Wednesday, February 13, 2013
Ash Wednesday, A Personal Account
"Amen," we responded as Pastor Brian dipped his thumb in a small bowl of ashes and marked a smudgy black cross on each forehead.
Back in the car my daughter looked in the mirror, "Ooh," disappointment rang in her voice. "It hardly shows. I wanted a nice dark one so it'd last all day." She was going back to school. My husband, who had an appointment with his banker, pulled a handkerchief from his pocket and gave his forehead a good scrubbing. I was headed back to my computer which was unlikely to note whether or not I had marked the beginning of the Lenten season by attending an Ash Wednesday service.
But in my heart I was very glad I had because this year I was going to "do" Lent. Since childhood I had been frustrated by the way Easter seemed to sneak up on me without warning. I was never really ready to celebrate the glories of the day. And the feeling had increased through the stages of motherhood as sometime in the week before Easter I would suddenly realize, Help, we have to dye eggs and make baskets! I have to plan a dinner! The kids need new clothes!
And the years I was involved in a pageant at church were worse yet--I didn't even have time to get upset over not having enough time.

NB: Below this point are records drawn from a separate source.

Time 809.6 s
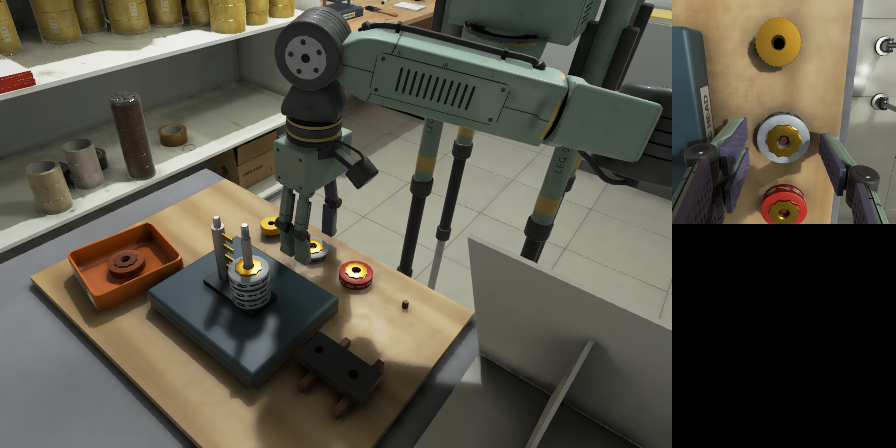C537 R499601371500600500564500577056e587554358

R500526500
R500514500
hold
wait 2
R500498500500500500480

Somehow, the early Christians seem to have handled things better. Maybe we can learn from them. They started six and a half weeks before Easter examining and simplifying their lives and preparing their hearts for the greatest of all Christian festivals. And they began by observing Ash Wednesday. This observance is a very ancient tradition. The earliest detailed accounts of Lenten ceremonies is in the Apostolic Tradition of Hippolytus, written around the year 200.

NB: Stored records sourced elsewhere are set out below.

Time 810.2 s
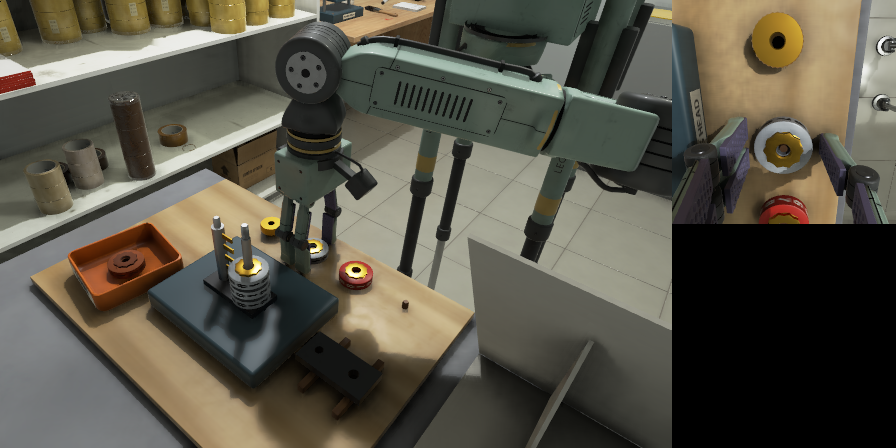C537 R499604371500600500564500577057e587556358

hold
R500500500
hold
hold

It was the practice in Rome for new Christians to begin a period of public penance on that day. They dressed in sackcloth and remained apart from social contact until they were reconciled with the Christian community on Maundy Thrusday (the Thursday before Easter). In the 6th century Pope Gregory (who also developed the Gregorian Chant) added sprinkling the penitents with ashes which gave the day the name Ash Wednesday.

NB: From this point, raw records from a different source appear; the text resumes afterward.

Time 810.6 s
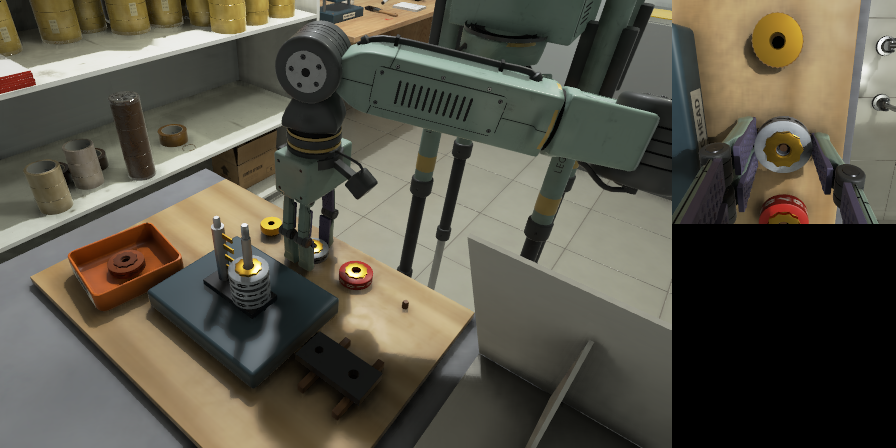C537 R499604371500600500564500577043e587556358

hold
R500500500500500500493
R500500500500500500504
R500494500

When the practice of public repentance fell into disuse sometime in the 8th century the beginning of Lent was marked by a service which included the recitation of 7 penitential psalms and the placing of ashes on the heads of the entire congregation, accompanied by the traditional words,"Remember, O man, that you are ashes, and to ashes you shall return." (Gen. 3:19)
Today many churches hold similar services, such as the one my family attended, where the worshipper receives a cross marked on the forehead with the ashes obtained by burning the palms used on Palm Sunday the year before. Some people find that wearing purple clothing items helps them focus on the season. Last year my daughter added to our season by planting in our garden a Lenten Rose, a lovely purple flower which blooms in February--even in Idaho!